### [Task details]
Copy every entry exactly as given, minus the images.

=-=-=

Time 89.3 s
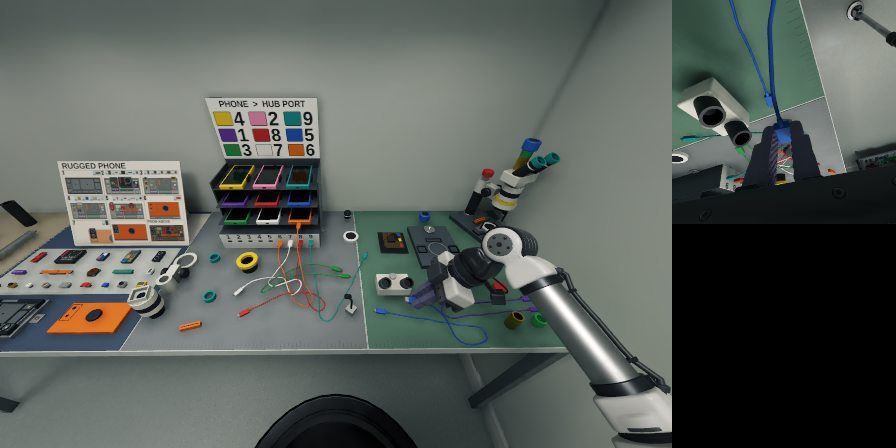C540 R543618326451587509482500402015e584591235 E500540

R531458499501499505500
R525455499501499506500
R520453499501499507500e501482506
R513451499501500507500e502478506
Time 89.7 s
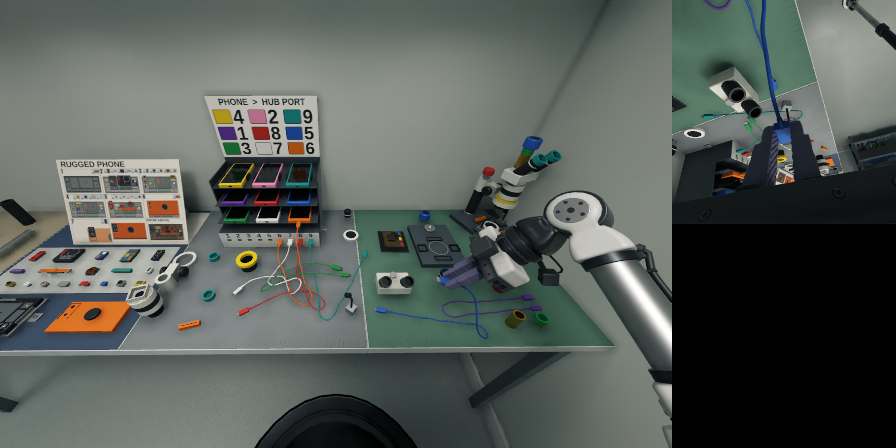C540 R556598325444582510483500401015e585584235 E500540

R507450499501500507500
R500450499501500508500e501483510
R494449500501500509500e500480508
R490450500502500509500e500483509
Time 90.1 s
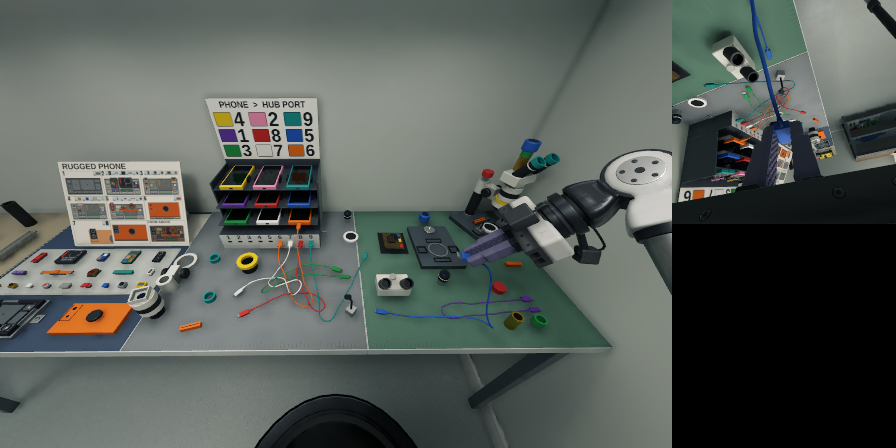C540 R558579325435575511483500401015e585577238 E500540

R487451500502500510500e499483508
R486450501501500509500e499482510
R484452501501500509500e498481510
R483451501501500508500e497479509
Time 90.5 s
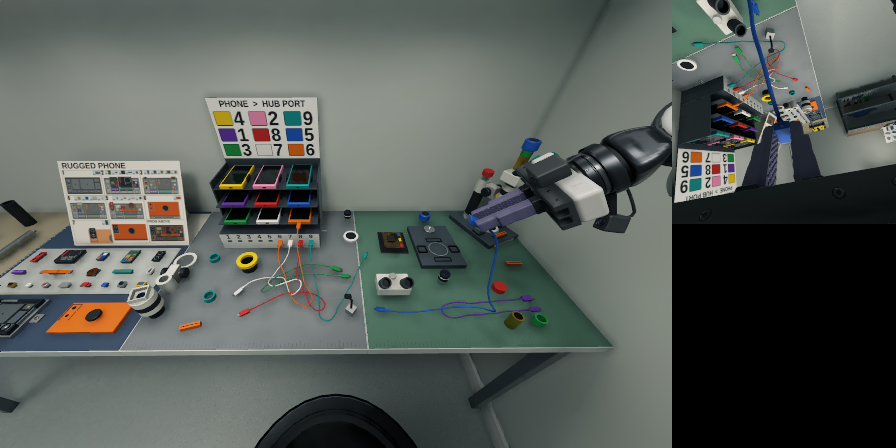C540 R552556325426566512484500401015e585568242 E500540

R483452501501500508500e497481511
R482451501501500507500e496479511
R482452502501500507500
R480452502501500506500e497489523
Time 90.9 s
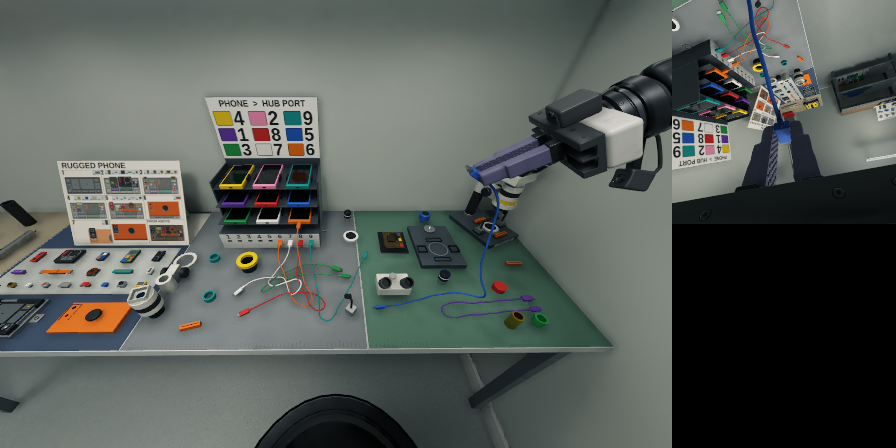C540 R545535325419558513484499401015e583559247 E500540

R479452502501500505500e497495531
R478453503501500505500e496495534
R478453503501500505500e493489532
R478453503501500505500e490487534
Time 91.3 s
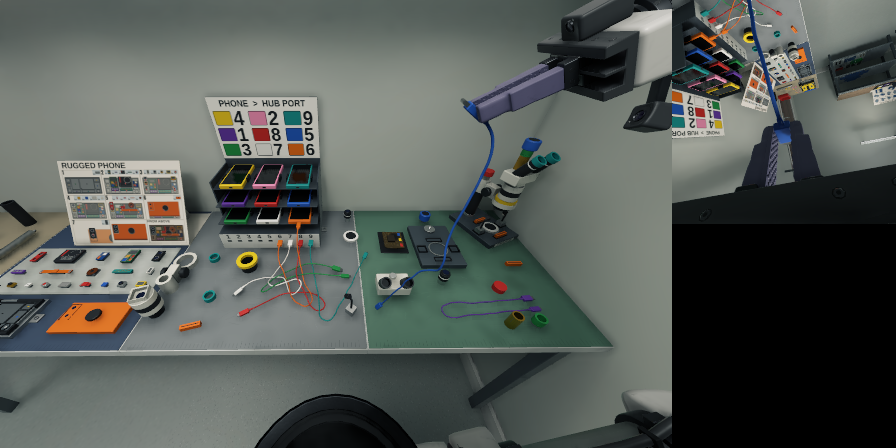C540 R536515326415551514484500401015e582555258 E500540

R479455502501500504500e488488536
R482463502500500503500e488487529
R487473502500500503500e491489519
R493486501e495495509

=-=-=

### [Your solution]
Time 89.3 s
C540 R543618326451587509482500402015e584591235 E500540

R531458499501499505500
R525455499501499506500
R520453499501499507500e501482506
R513451499501500507500e502478506
Time 89.7 s
C540 R556598325444582510483500401015e585584235 E500540

R507450499501500507500
R500450499501500508500e501483510
R494449500501500509500e500480508
R490450500502500509500e500483509
Time 90.1 s
C540 R558579325435575511483500401015e585577238 E500540

R487451500502500510500e499483508
R486450501501500509500e499482510
R484452501501500509500e498481510
R483451501501500508500e497479509
Time 90.5 s
C540 R552556325426566512484500401015e585568242 E500540

R483452501501500508500e497481511
R482451501501500507500e496479511
R482452502501500507500
R480452502501500506500e497489523
Time 90.9 s
C540 R545535325419558513484499401015e583559247 E500540

R479452502501500505500e497495531
R478453503501500505500e496495534
R478453503501500505500e493489532
R478453503501500505500e490487534
Time 91.3 s
C540 R536515326415551514484500401015e582555258 E500540

R479455502501500504500e488488536
R482463502500500503500e488487529
R487473502500500503500e491489519
R493486501e495495509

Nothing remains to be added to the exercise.